There’s just one thing wrong with this paper. If you happen to scroll to the bottom of its website you may be surprised to see this wee bit of legalese: “Chevron and Chevron Richmond are shorthand for Chevron U.S.A. Inc.’s Richmond Refinery and its other divisions located in Richmond.”
As it turns out, this newspaper is a project of Singer Associates, Chevron’s high-priced PR firm. Its editor, Mike Aldax, is in fact an account executive for the company, which proclaims that it is famous for being an award-winning corporate “fixer” that does damage control after major public health catastrophes, many that appear to be the result of alleged negligence.
The Richmond Standard is a corporate fiction, an astroturfing tool that attempts to trick readers into reading news through the lens of a company that just two years prior sent 15,000 local residents to the emergency room. Unfortunately, this sort of thing isn’t just a project of a cynical, desperate company.
A Disturbing Trend
Since the dawn of the Web Age, the news has become a commodity, and news organizations have begun to adopt a similar strategy that melds misdirection, reporting and public relations to create a product that blatantly defies journalistic principles and sullies a once great industry.
As news organizations come to the brink of bankruptcy, they increasingly turn to sponsored content to raise much-needed funding. These articles look like real news but are actually fancy press releases formatted like hard-hitting reporting.
This trend is damaging the public’s trust and eroding the integrity of once-trusted outlets. Most recently, the New York Times, a source once thought to be bucking trends by maintaining the quality of its reporting, has started to permit sponsored content in an effort to maintain profitability.

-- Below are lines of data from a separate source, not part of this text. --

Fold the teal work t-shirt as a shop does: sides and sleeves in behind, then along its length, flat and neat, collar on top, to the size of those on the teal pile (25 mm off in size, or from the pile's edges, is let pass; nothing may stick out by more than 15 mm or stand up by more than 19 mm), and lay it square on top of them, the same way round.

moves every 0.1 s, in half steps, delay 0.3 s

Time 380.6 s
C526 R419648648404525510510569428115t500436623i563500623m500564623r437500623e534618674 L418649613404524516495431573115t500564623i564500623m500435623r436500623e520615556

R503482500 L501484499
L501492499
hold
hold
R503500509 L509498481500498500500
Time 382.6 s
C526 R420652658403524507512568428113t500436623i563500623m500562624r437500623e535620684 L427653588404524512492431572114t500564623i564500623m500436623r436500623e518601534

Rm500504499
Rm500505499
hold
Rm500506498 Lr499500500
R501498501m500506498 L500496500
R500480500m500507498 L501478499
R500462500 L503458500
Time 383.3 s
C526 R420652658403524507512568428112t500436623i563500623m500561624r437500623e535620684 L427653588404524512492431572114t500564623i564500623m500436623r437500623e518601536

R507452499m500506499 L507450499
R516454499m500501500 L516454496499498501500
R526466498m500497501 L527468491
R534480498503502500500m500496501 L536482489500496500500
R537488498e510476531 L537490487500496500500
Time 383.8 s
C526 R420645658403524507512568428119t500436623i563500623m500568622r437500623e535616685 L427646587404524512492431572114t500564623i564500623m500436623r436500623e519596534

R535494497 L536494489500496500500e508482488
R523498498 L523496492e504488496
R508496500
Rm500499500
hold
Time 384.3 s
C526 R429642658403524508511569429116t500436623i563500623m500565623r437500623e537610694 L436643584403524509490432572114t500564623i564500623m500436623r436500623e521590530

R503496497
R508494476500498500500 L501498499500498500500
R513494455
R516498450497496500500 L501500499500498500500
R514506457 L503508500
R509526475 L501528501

Now, the only difference between the Richmond Standard and the New York Times, is that the Grey Lady has many suitors, while the other has just one.
Do Your Part
Everyone can do their part to unravel this trend. Subscribe to the New York Times and your local newspaper. Donate some money or time to Richmond Confidential, an independent and nonprofit news agency covering Richmond. And always take a second look at the author of that article you are reading – he or she may be a wolf in sheep’s clothing.